I feel like this has been my mantra since I started my current job (November 2004), which it seems surprises more people than it should. From my blog, written in September 2005 (emphasis added):

“As I sit and ponder this confluence of things fibery, specifically knitting, though I imagine the same would hold for weaving as well, and number crunching, there’s a certain .. something that connects the two. I’ll try to explain, at least how it works in my head, but it might get tangled. Essentially, when I look at data, I’m trying to draw out the pattern, or the story, the data tells. Another way of thinking of this is trying to create the picture of what’s happening by finding the strands and threads that weave the whole together. A single data item, like a single strand of fiber, may be beautiful, but is rarely complex. Only by combining it with others and teasing out the patterns does the larger picture, in all its glory, become clear. Sometimes, like when working a delicate lace motif in a fuzzy mohair, the pattern stays diffuse and difficult to perceive until you set it off against some contrasting background. Sometimes, like when working cables in 100% cotton, you have to exert a fair amount of effort and a not-insignificant amount of force to bring the pattern out, but once it’s there, you can’t miss it. And sometimes, like when working with hand-dyed variegated yarn, you start out expecting a certain pattern only to find a completely different one emerging as you go. Of course, there are also the times, like when working with a luscious and soft wool in stockinette, when the pattern comes out exactly as you expected without an undue amount of effort. So, when I think about it that way, it makes a certain sense that data geeks are also commonly fiber geeks. It is, after all, sometimes easier to just follow the pattern than it is to find it.”

It’s nice to have some external validation of this approach, especially lately. My life has been consumed by work this summer.. sorry for the radio silence, but sometimes that’s just how things go. Major data systems conversions will do that to you (but I can now add the development and delivery of a two day training workshop on PeopleSoft Query to my resume). *shrug*

My garden is growing; I ate my first peas yesterday (yes, they’re very late) and have several squash and cukes and tomatoes and even a  pepper, and more onions than I’ll know what to do with (not really) happily ripening. I think the watermelon vine has bit the proverbial dust, however, and the birds are eating all the strawberries and not leaving any for me, but for now I can deal with that.

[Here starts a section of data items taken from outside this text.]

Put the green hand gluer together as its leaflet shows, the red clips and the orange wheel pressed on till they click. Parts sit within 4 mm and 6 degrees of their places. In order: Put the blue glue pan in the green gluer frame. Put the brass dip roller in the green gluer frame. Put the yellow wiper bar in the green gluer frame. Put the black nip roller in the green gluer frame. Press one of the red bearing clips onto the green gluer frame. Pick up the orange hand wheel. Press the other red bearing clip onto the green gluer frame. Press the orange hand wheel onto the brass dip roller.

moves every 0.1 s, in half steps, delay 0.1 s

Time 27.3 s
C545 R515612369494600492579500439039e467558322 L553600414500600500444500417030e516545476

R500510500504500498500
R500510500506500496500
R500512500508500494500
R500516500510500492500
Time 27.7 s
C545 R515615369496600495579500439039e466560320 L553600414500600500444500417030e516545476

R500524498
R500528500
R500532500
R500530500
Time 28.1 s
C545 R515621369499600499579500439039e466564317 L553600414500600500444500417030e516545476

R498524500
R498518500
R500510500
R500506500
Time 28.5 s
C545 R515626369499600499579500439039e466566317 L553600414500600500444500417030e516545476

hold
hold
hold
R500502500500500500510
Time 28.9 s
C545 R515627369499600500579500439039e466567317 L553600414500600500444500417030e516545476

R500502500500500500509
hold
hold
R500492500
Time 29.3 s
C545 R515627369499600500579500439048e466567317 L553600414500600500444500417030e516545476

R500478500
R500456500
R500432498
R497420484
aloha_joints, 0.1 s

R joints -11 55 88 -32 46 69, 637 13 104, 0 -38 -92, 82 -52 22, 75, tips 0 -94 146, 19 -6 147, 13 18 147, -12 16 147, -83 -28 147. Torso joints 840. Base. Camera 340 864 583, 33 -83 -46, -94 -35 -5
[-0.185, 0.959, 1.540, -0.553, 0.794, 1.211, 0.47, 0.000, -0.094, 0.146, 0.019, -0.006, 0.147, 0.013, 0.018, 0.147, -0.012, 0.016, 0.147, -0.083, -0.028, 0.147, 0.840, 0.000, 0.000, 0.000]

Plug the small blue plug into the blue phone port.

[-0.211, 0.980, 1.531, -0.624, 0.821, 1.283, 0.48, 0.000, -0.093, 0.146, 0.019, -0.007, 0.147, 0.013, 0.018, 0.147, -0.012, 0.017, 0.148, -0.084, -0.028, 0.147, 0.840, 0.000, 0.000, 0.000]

I’m also knitting some, but you’ll have to wait until I replace my camera to get updated pictures, which will have to wait until someone more knowledgeable about cameras can accompany me to a store to check some out. I finished the back of Celtic Icon, though, and the right front. So that just means the right front, the two sides, the two sleeves, and the hood and seaming.. *sigh* Baby steps for now. (Though I’d love to have this one done by fall.)

I’ve also been reading and listening to books (always am really). I’m about an hour and a half from finishing listening to the third book in Karl Schroeder‘s Virga series, which has been amazing, though I have to admit I’d expected him to follow different characters for the second and third books than he did.